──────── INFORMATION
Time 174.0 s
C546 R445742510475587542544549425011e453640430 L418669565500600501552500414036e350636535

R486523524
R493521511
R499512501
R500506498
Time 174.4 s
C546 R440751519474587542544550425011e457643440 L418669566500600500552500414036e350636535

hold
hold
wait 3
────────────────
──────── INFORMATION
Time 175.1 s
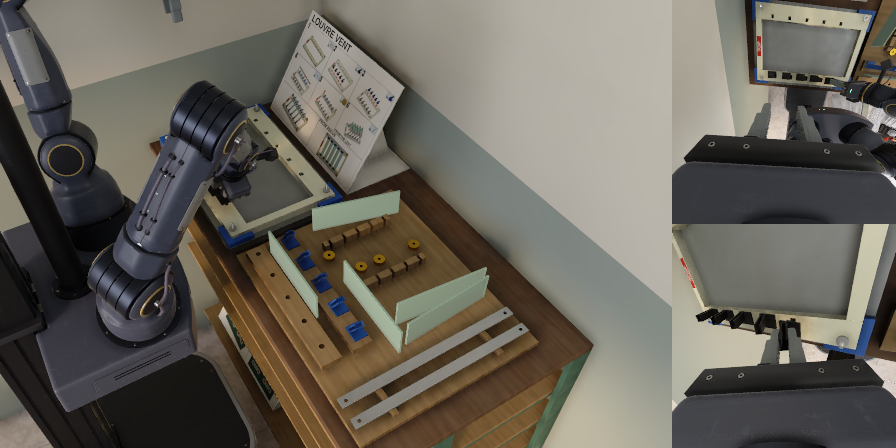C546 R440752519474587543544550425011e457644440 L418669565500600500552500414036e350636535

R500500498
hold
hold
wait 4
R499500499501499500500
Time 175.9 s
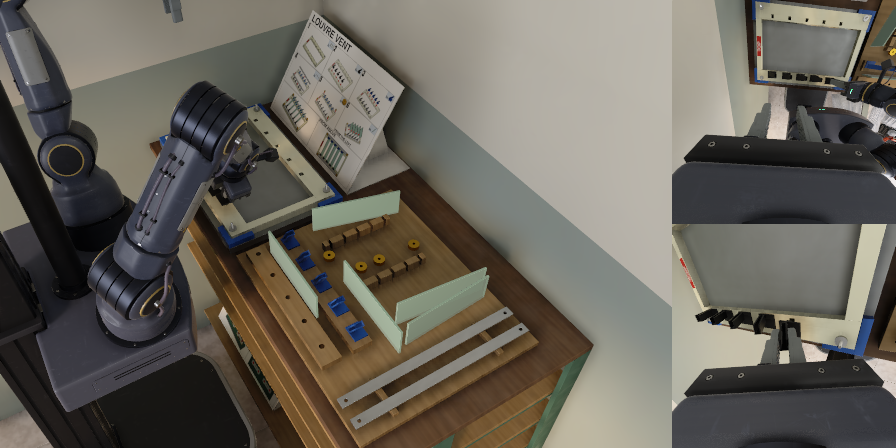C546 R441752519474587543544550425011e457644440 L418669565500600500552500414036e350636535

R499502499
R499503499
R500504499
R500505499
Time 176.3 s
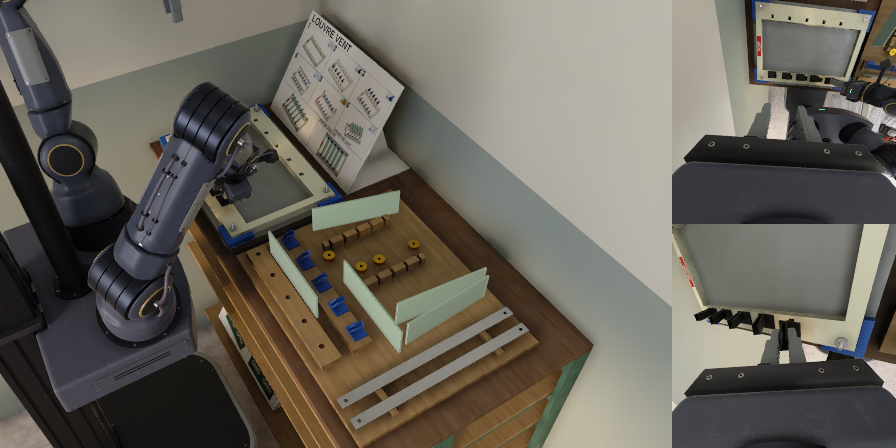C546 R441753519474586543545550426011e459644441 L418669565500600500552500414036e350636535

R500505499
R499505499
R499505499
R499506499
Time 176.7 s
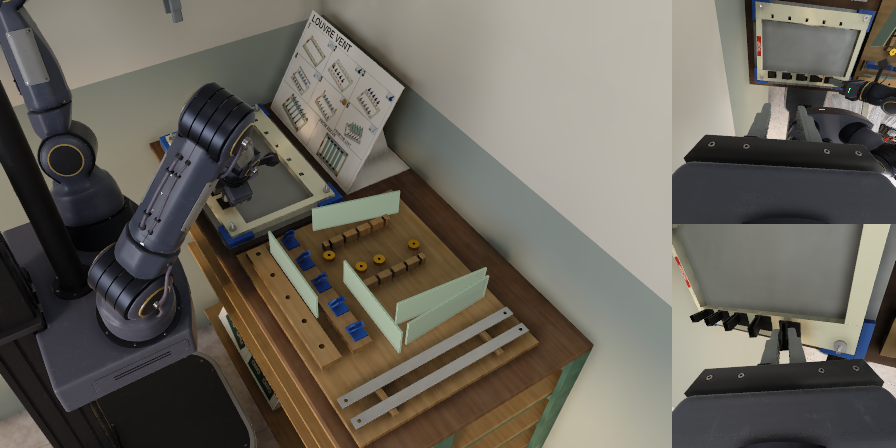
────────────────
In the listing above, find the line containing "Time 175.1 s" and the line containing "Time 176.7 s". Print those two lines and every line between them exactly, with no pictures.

Time 175.1 s
C546 R440752519474587543544550425011e457644440 L418669565500600500552500414036e350636535

R500500498
hold
hold
wait 4
R499500499501499500500
Time 175.9 s
C546 R441752519474587543544550425011e457644440 L418669565500600500552500414036e350636535

R499502499
R499503499
R500504499
R500505499
Time 176.3 s
C546 R441753519474586543545550426011e459644441 L418669565500600500552500414036e350636535

R500505499
R499505499
R499505499
R499506499
Time 176.7 s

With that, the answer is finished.